Our code to determine the decision boundaries is even easier than before - we can just subtract the coefficients for the relevant discriminant functions and end up with the linear decision boundary between the two classes. Again, if you’d like to see the code, its all available here. Let’s visualize what our decision boundaries look like.

These boundaries aren’t as accurate as the QDA boundaries, which is to be expected since we’re making a big assumption about the global covariance matrix, but they’re still surprisingly good! Furthermore, these boundaries are likely to be more generalizable since they don’t fit super heavily on the training data.

Perceptron Algorithm

You may notice from our work on linear discriminant analysis above that our linear decision boundaries aren’t exactly optimal. We could definitely visualize more accurate decision boundaries, especially for the cases when the two classes appear to be linearly separable i.e. there is a linear decision boundary that can perfectly separate the data.

For this section, we’ll look at a simplified problem. We’ll limit our analysis to two linearly separable classes from our original sample data, as shown below. To extend this (and the following algorithms) to the non-binary case, we can just train \(k\) separate classifiers for each class, where one class is treated as the positive class and all other classes are treated as the negative class.

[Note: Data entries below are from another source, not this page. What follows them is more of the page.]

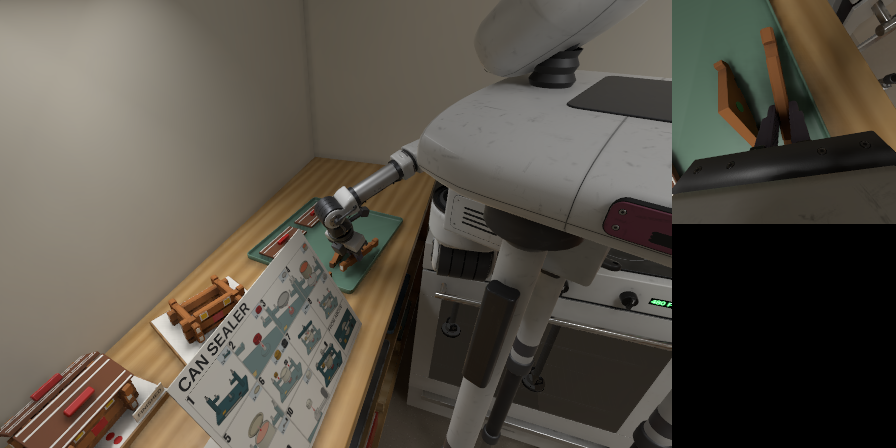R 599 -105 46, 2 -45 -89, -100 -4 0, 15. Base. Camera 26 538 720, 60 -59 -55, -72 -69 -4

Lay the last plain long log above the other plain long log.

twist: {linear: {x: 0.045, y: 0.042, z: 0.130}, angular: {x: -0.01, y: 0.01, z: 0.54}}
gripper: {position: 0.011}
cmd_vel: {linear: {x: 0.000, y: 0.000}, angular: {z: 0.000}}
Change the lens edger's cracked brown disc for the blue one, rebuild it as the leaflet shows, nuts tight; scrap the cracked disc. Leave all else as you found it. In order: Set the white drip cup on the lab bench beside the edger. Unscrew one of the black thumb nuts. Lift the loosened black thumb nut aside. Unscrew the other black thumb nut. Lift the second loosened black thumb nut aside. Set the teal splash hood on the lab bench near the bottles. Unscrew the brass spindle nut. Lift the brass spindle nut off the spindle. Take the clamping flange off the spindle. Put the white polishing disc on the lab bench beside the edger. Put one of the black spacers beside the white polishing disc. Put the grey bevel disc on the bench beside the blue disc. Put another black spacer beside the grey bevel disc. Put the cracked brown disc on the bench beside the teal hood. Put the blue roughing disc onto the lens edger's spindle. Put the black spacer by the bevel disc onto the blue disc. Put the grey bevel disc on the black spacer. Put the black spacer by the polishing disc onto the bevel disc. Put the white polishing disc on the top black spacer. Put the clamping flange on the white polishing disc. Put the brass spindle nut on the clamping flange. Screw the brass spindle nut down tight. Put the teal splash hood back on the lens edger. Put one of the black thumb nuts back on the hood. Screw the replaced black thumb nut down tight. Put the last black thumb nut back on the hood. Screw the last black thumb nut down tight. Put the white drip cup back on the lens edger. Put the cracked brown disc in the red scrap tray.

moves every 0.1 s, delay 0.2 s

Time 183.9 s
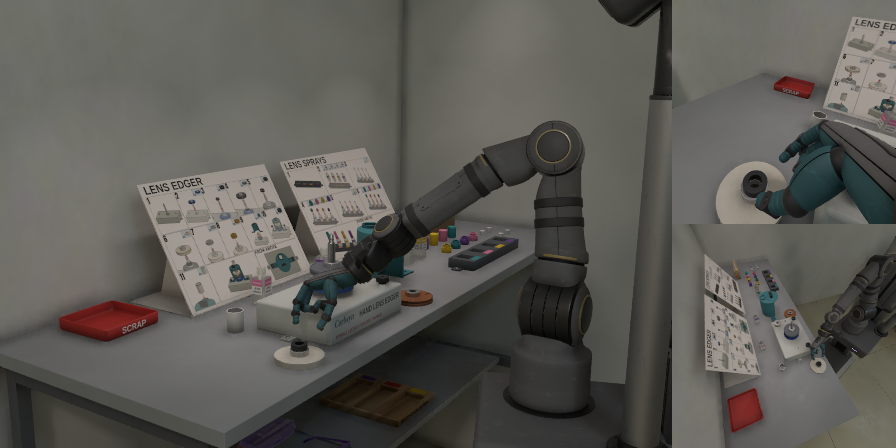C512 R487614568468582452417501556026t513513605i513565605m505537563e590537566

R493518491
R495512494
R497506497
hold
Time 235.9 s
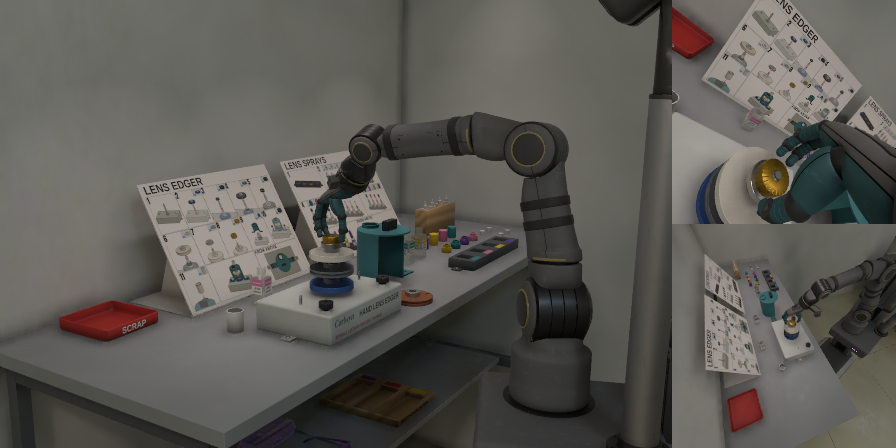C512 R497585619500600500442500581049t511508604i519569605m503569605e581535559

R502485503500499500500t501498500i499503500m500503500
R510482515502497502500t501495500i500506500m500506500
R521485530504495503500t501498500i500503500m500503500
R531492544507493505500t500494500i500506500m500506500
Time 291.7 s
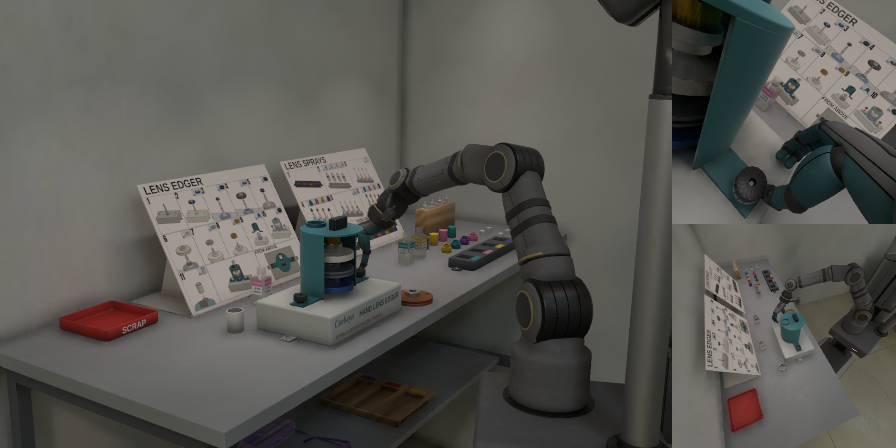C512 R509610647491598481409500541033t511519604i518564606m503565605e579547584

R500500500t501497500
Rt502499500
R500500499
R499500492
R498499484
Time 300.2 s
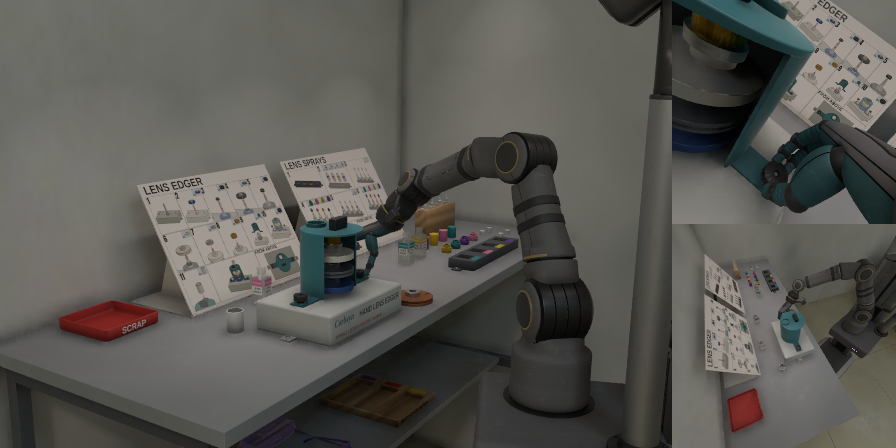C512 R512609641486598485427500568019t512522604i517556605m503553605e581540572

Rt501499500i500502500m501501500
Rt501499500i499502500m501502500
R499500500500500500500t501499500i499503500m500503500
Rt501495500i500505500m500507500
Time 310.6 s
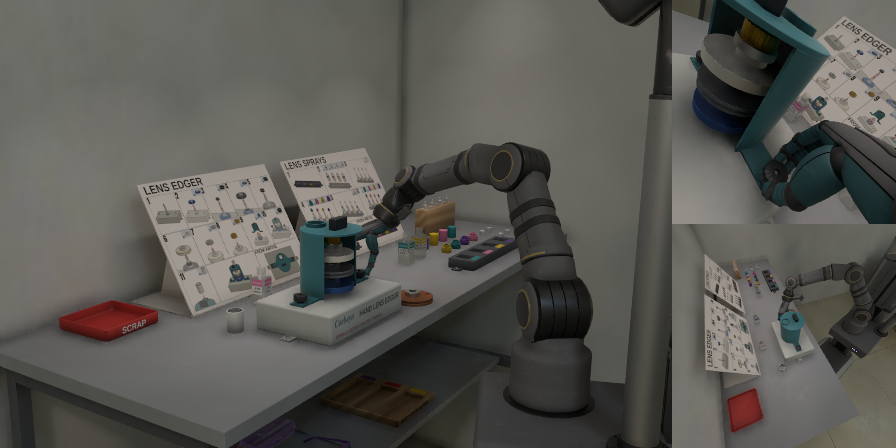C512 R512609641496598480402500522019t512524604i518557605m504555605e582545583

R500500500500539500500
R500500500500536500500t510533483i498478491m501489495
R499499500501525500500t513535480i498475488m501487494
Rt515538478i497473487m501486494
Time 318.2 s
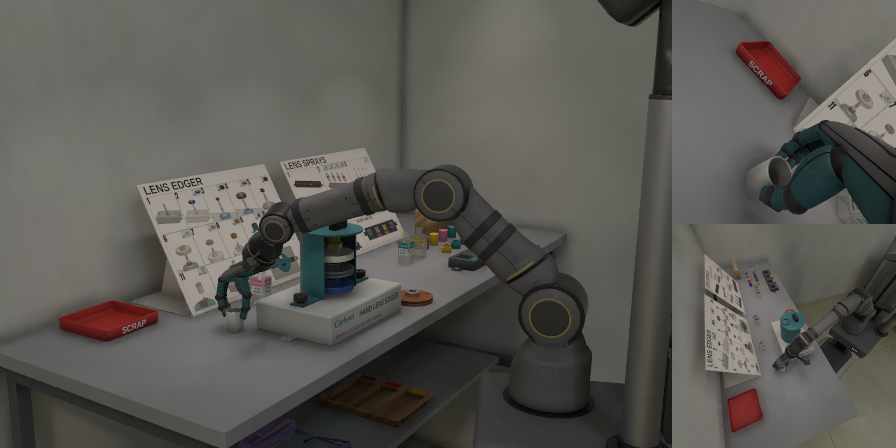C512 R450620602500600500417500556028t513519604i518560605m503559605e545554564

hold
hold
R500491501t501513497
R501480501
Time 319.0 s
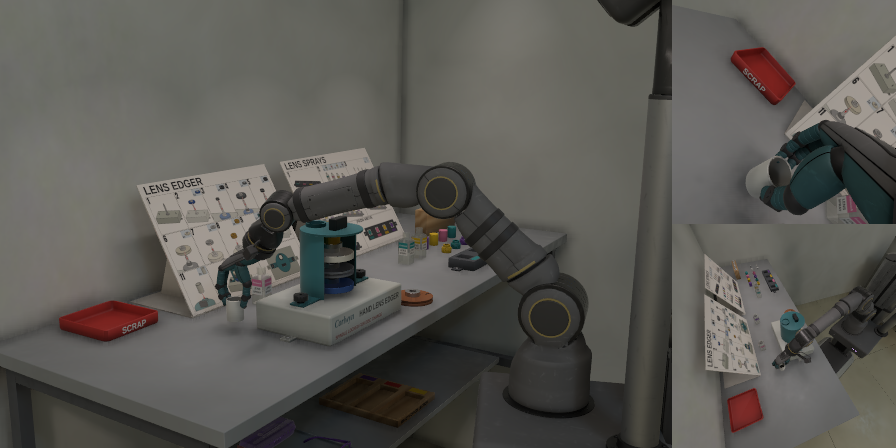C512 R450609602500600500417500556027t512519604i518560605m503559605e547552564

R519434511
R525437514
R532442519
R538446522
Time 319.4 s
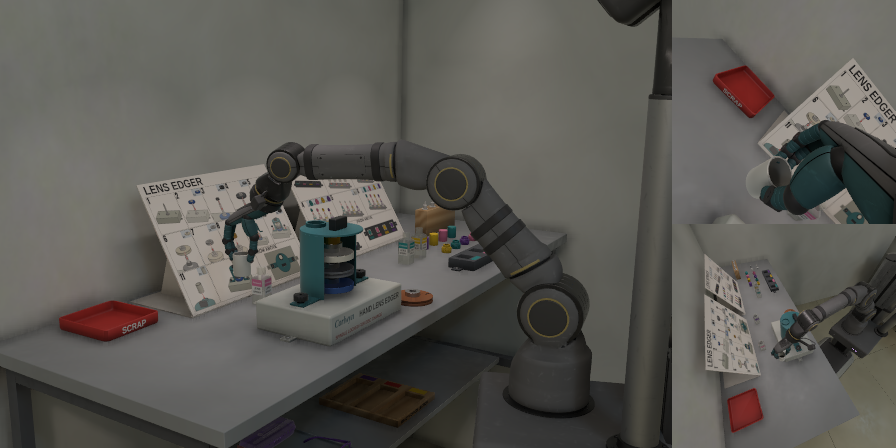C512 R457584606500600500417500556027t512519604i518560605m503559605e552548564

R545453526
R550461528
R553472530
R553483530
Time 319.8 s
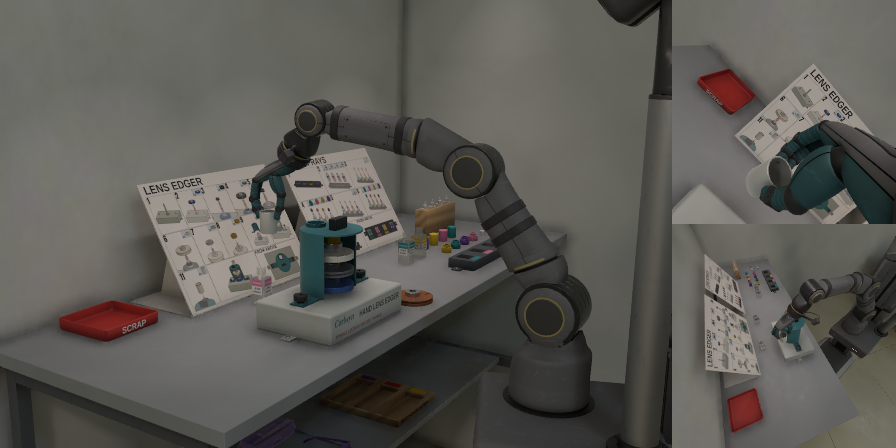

Mathematically, we assume training data \(X, Y\), where \(y_i \in \{-1, 1\}\). We want to find a vector \(w\) and a bias term \(b\) such that \(w \cdot x_i \geq 0\) if \(y_i = 1\) and \(w \cdot x_i \leq 0\) if \(y_i = -1\), which will classify each sample correctly. Equivalently, we can write this as \[ y_i(w \cdot x_i + b) \geq 0 \] for all input pairs \((x_i, y_i)\).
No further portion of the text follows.